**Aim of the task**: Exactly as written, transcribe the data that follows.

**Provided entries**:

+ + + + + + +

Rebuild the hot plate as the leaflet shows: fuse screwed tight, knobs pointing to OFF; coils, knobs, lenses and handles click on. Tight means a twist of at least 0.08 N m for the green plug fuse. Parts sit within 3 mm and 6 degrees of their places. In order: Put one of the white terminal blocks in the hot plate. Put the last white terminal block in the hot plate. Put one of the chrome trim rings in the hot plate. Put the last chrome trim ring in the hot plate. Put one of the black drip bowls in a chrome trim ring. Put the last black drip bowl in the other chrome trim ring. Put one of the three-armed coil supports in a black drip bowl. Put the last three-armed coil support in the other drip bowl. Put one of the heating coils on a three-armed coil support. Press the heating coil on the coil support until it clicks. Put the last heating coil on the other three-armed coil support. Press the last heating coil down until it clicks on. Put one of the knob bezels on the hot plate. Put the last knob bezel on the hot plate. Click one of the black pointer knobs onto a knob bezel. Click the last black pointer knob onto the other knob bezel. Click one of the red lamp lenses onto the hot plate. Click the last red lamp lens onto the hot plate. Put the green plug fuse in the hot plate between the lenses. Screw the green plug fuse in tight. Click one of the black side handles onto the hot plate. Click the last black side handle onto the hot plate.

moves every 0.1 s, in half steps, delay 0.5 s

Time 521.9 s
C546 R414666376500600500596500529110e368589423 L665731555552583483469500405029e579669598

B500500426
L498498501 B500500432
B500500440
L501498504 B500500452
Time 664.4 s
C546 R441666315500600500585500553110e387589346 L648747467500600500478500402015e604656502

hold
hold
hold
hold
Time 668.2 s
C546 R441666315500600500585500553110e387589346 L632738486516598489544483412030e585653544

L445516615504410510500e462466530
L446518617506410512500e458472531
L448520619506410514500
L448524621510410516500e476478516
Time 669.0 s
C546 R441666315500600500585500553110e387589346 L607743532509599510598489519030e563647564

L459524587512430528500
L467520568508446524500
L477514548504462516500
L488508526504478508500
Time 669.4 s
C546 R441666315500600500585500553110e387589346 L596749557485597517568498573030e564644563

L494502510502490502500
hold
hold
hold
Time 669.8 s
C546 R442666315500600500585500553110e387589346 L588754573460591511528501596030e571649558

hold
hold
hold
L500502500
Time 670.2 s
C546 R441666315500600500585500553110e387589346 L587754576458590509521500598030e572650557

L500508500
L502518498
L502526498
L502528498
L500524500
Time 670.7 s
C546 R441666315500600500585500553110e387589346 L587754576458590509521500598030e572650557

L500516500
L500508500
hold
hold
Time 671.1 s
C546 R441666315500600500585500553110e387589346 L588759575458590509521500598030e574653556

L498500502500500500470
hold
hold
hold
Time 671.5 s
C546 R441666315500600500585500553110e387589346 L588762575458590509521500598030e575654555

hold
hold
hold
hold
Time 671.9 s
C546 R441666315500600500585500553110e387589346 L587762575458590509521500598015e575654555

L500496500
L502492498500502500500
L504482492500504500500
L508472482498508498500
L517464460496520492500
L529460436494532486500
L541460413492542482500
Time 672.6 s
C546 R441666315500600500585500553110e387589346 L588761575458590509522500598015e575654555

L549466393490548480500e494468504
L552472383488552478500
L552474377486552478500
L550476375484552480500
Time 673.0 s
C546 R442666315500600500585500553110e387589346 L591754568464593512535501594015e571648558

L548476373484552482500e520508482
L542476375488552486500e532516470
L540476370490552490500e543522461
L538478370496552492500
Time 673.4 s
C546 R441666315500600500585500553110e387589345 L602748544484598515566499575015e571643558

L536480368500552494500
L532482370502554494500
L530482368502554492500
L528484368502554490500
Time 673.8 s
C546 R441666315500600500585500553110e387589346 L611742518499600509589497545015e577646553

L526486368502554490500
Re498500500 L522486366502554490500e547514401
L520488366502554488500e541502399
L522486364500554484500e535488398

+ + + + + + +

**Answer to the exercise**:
Rebuild the hot plate as the leaflet shows: fuse screwed tight, knobs pointing to OFF; coils, knobs, lenses and handles click on. Tight means a twist of at least 0.08 N m for the green plug fuse. Parts sit within 3 mm and 6 degrees of their places. In order: Put one of the white terminal blocks in the hot plate. Put the last white terminal block in the hot plate. Put one of the chrome trim rings in the hot plate. Put the last chrome trim ring in the hot plate. Put one of the black drip bowls in a chrome trim ring. Put the last black drip bowl in the other chrome trim ring. Put one of the three-armed coil supports in a black drip bowl. Put the last three-armed coil support in the other drip bowl. Put one of the heating coils on a three-armed coil support. Press the heating coil on the coil support until it clicks. Put the last heating coil on the other three-armed coil support. Press the last heating coil down until it clicks on. Put one of the knob bezels on the hot plate. Put the last knob bezel on the hot plate. Click one of the black pointer knobs onto a knob bezel. Click the last black pointer knob onto the other knob bezel. Click one of the red lamp lenses onto the hot plate. Click the last red lamp lens onto the hot plate. Put the green plug fuse in the hot plate between the lenses. Screw the green plug fuse in tight. Click one of the black side handles onto the hot plate. Click the last black side handle onto the hot plate.

moves every 0.1 s, in half steps, delay 0.5 s

Time 521.9 s
C546 R414666376500600500596500529110e368589423 L665731555552583483469500405029e579669598

B500500426
L498498501 B500500432
B500500440
L501498504 B500500452
Time 664.4 s
C546 R441666315500600500585500553110e387589346 L648747467500600500478500402015e604656502

hold
hold
hold
hold
Time 668.2 s
C546 R441666315500600500585500553110e387589346 L632738486516598489544483412030e585653544

L445516615504410510500e462466530
L446518617506410512500e458472531
L448520619506410514500
L448524621510410516500e476478516
Time 669.0 s
C546 R441666315500600500585500553110e387589346 L607743532509599510598489519030e563647564

L459524587512430528500
L467520568508446524500
L477514548504462516500
L488508526504478508500
Time 669.4 s
C546 R441666315500600500585500553110e387589346 L596749557485597517568498573030e564644563

L494502510502490502500
hold
hold
hold
Time 669.8 s
C546 R442666315500600500585500553110e387589346 L588754573460591511528501596030e571649558

hold
hold
hold
L500502500
Time 670.2 s
C546 R441666315500600500585500553110e387589346 L587754576458590509521500598030e572650557

L500508500
L502518498
L502526498
L502528498
L500524500
Time 670.7 s
C546 R441666315500600500585500553110e387589346 L587754576458590509521500598030e572650557

L500516500
L500508500
hold
hold
Time 671.1 s
C546 R441666315500600500585500553110e387589346 L588759575458590509521500598030e574653556

L498500502500500500470
hold
hold
hold
Time 671.5 s
C546 R441666315500600500585500553110e387589346 L588762575458590509521500598030e575654555

hold
hold
hold
hold
Time 671.9 s
C546 R441666315500600500585500553110e387589346 L587762575458590509521500598015e575654555

L500496500
L502492498500502500500
L504482492500504500500
L508472482498508498500
L517464460496520492500
L529460436494532486500
L541460413492542482500
Time 672.6 s
C546 R441666315500600500585500553110e387589346 L588761575458590509522500598015e575654555

L549466393490548480500e494468504
L552472383488552478500
L552474377486552478500
L550476375484552480500
Time 673.0 s
C546 R442666315500600500585500553110e387589346 L591754568464593512535501594015e571648558

L548476373484552482500e520508482
L542476375488552486500e532516470
L540476370490552490500e543522461
L538478370496552492500
Time 673.4 s
C546 R441666315500600500585500553110e387589345 L602748544484598515566499575015e571643558

L536480368500552494500
L532482370502554494500
L530482368502554492500
L528484368502554490500
Time 673.8 s
C546 R441666315500600500585500553110e387589346 L611742518499600509589497545015e577646553

L526486368502554490500
Re498500500 L522486366502554490500e547514401
L520488366502554488500e541502399
L522486364500554484500e535488398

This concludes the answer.